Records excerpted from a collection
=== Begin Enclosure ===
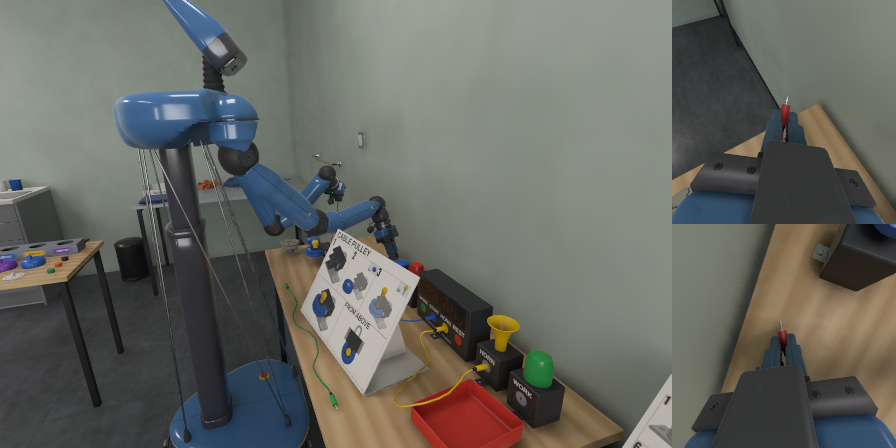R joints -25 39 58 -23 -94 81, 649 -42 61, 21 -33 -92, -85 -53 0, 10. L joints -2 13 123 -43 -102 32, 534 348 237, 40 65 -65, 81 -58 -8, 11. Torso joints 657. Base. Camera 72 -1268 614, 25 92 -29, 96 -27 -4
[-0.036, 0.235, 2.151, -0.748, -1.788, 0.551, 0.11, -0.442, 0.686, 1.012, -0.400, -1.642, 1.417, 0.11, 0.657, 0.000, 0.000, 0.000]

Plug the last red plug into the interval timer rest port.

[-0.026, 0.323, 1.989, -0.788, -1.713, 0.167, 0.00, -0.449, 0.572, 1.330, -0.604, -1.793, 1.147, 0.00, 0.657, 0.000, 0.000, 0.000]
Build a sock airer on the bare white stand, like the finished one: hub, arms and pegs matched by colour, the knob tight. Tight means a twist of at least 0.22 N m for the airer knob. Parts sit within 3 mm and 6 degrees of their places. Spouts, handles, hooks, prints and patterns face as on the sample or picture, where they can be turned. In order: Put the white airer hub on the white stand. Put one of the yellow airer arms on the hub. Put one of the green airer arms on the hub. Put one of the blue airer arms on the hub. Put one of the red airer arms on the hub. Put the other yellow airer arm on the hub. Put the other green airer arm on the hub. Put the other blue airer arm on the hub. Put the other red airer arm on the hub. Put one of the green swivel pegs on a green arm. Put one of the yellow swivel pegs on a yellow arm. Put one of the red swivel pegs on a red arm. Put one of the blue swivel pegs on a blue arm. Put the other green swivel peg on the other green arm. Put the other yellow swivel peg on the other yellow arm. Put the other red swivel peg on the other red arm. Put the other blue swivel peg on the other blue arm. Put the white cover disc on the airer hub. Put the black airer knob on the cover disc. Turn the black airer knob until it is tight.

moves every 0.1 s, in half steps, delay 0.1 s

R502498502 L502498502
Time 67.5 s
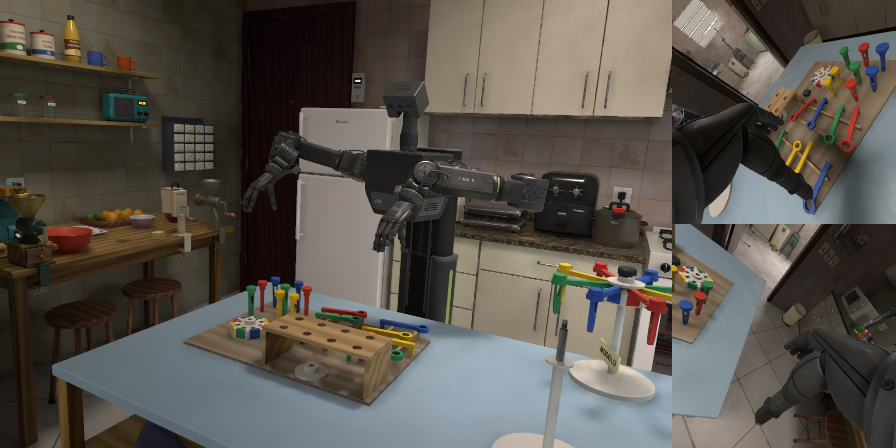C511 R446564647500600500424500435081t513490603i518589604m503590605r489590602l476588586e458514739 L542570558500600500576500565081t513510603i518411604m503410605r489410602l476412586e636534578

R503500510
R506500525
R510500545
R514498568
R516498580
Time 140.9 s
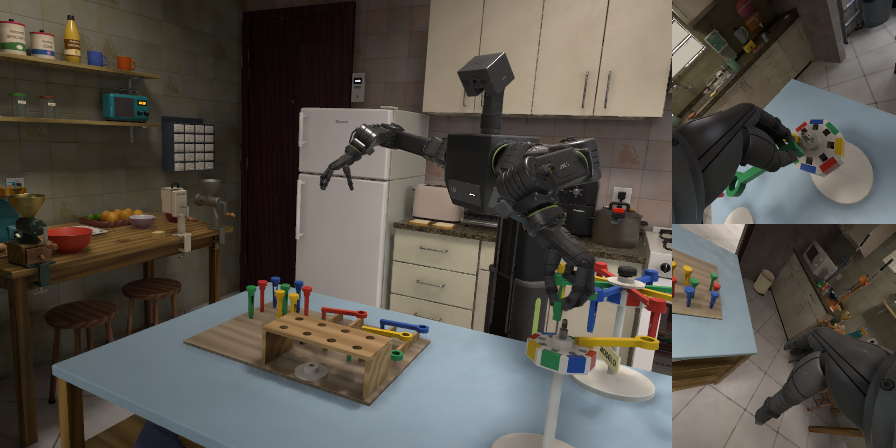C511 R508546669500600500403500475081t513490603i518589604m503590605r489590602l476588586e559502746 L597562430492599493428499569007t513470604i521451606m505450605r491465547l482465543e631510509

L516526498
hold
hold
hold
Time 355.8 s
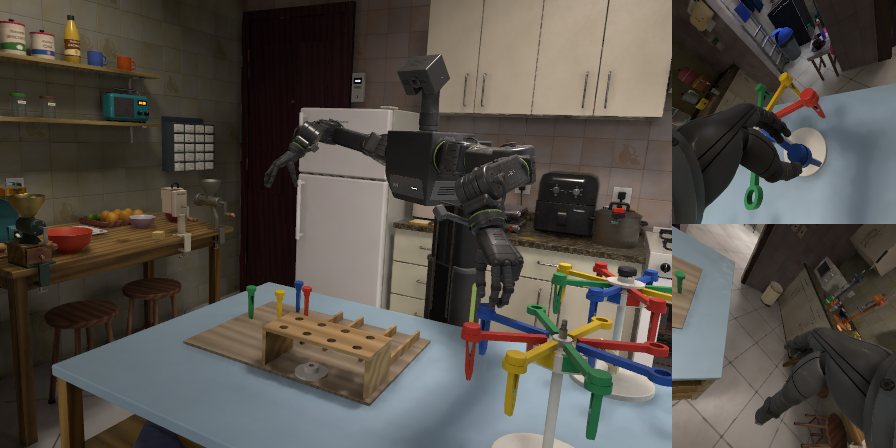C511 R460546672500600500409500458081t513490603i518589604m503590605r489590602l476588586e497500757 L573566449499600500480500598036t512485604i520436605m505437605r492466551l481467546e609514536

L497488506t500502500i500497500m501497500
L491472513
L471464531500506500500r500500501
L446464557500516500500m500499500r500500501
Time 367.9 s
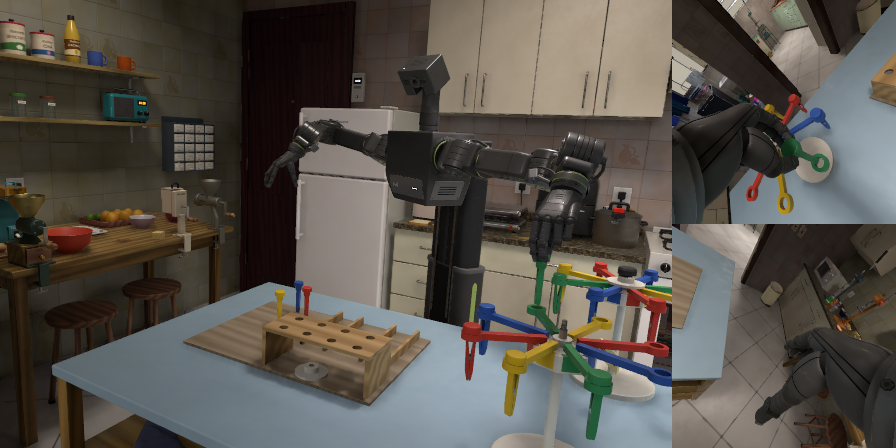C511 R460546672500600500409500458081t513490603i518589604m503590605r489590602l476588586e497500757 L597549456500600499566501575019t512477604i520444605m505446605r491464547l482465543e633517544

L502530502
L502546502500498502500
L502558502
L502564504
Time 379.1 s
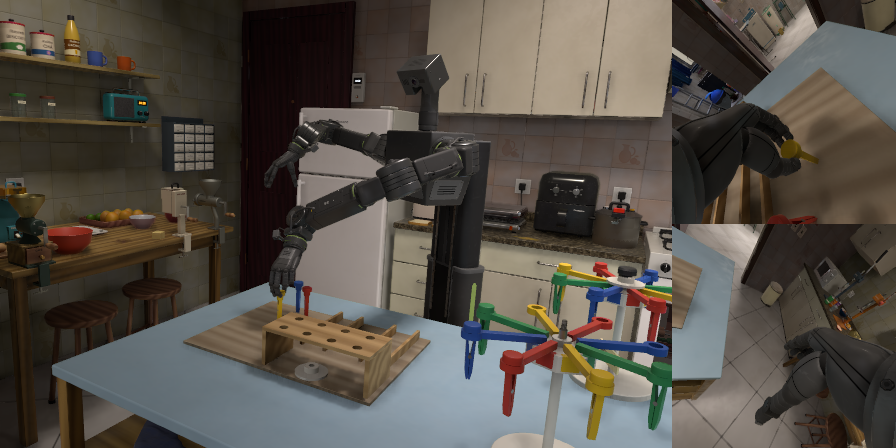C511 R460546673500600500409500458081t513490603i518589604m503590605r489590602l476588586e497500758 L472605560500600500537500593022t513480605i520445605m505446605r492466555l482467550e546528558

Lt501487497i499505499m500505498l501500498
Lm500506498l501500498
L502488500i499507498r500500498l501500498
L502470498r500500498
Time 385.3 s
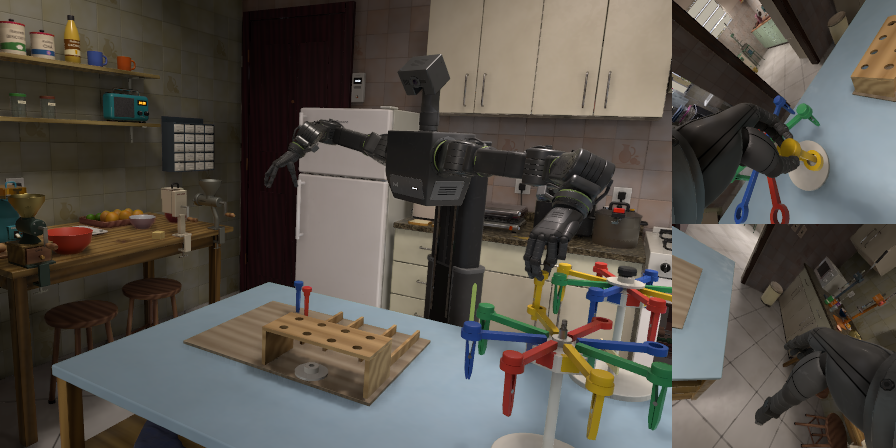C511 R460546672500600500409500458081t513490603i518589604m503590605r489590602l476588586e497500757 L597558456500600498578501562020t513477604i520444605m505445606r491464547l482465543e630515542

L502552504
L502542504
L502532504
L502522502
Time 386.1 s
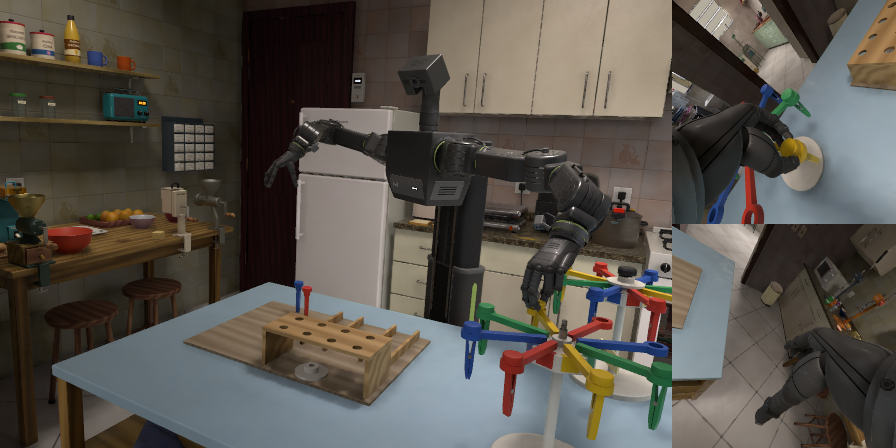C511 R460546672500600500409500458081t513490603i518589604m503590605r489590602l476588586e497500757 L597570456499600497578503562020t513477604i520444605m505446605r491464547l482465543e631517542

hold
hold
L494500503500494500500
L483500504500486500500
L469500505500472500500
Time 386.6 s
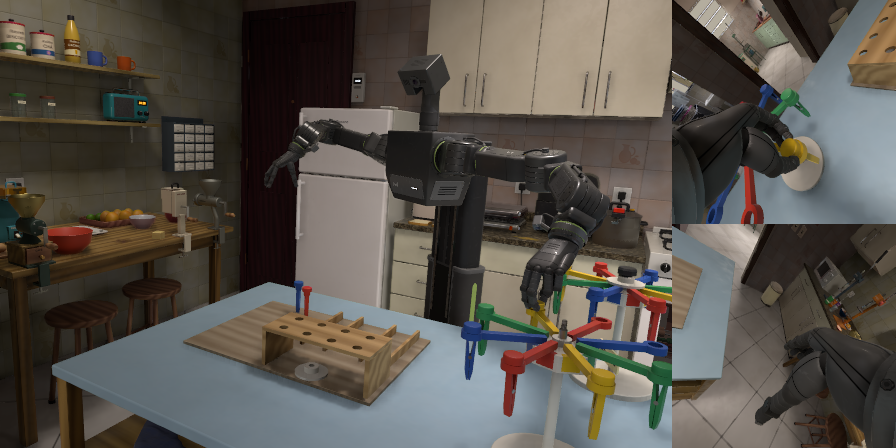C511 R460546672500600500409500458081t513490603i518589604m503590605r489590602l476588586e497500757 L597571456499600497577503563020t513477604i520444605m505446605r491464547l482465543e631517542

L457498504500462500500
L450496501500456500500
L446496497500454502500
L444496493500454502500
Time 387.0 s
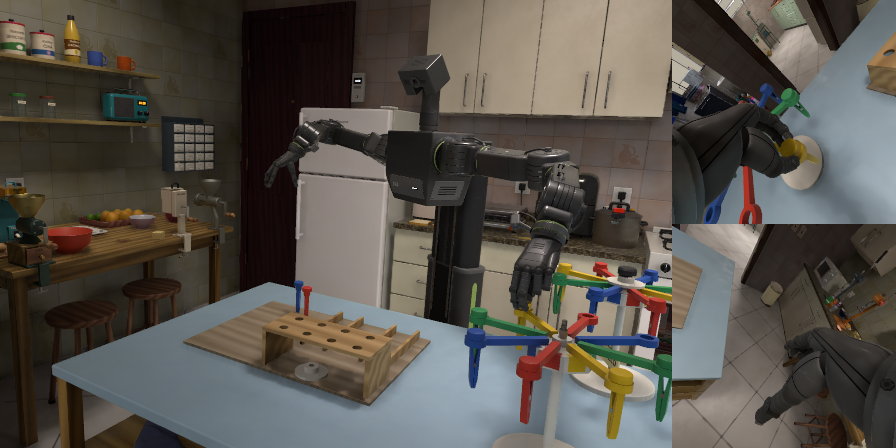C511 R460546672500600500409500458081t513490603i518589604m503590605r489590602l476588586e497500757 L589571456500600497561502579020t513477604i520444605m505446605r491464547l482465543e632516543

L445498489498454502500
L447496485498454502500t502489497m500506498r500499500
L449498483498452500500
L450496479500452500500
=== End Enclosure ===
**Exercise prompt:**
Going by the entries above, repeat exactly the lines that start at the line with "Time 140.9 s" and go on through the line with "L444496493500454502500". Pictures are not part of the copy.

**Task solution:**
Time 140.9 s
C511 R508546669500600500403500475081t513490603i518589604m503590605r489590602l476588586e559502746 L597562430492599493428499569007t513470604i521451606m505450605r491465547l482465543e631510509

L516526498
hold
hold
hold
Time 355.8 s
C511 R460546672500600500409500458081t513490603i518589604m503590605r489590602l476588586e497500757 L573566449499600500480500598036t512485604i520436605m505437605r492466551l481467546e609514536

L497488506t500502500i500497500m501497500
L491472513
L471464531500506500500r500500501
L446464557500516500500m500499500r500500501
Time 367.9 s
C511 R460546672500600500409500458081t513490603i518589604m503590605r489590602l476588586e497500757 L597549456500600499566501575019t512477604i520444605m505446605r491464547l482465543e633517544

L502530502
L502546502500498502500
L502558502
L502564504
Time 379.1 s
C511 R460546673500600500409500458081t513490603i518589604m503590605r489590602l476588586e497500758 L472605560500600500537500593022t513480605i520445605m505446605r492466555l482467550e546528558

Lt501487497i499505499m500505498l501500498
Lm500506498l501500498
L502488500i499507498r500500498l501500498
L502470498r500500498
Time 385.3 s
C511 R460546672500600500409500458081t513490603i518589604m503590605r489590602l476588586e497500757 L597558456500600498578501562020t513477604i520444605m505445606r491464547l482465543e630515542

L502552504
L502542504
L502532504
L502522502
Time 386.1 s
C511 R460546672500600500409500458081t513490603i518589604m503590605r489590602l476588586e497500757 L597570456499600497578503562020t513477604i520444605m505446605r491464547l482465543e631517542

hold
hold
L494500503500494500500
L483500504500486500500
L469500505500472500500
Time 386.6 s
C511 R460546672500600500409500458081t513490603i518589604m503590605r489590602l476588586e497500757 L597571456499600497577503563020t513477604i520444605m505446605r491464547l482465543e631517542

L457498504500462500500
L450496501500456500500
L446496497500454502500
L444496493500454502500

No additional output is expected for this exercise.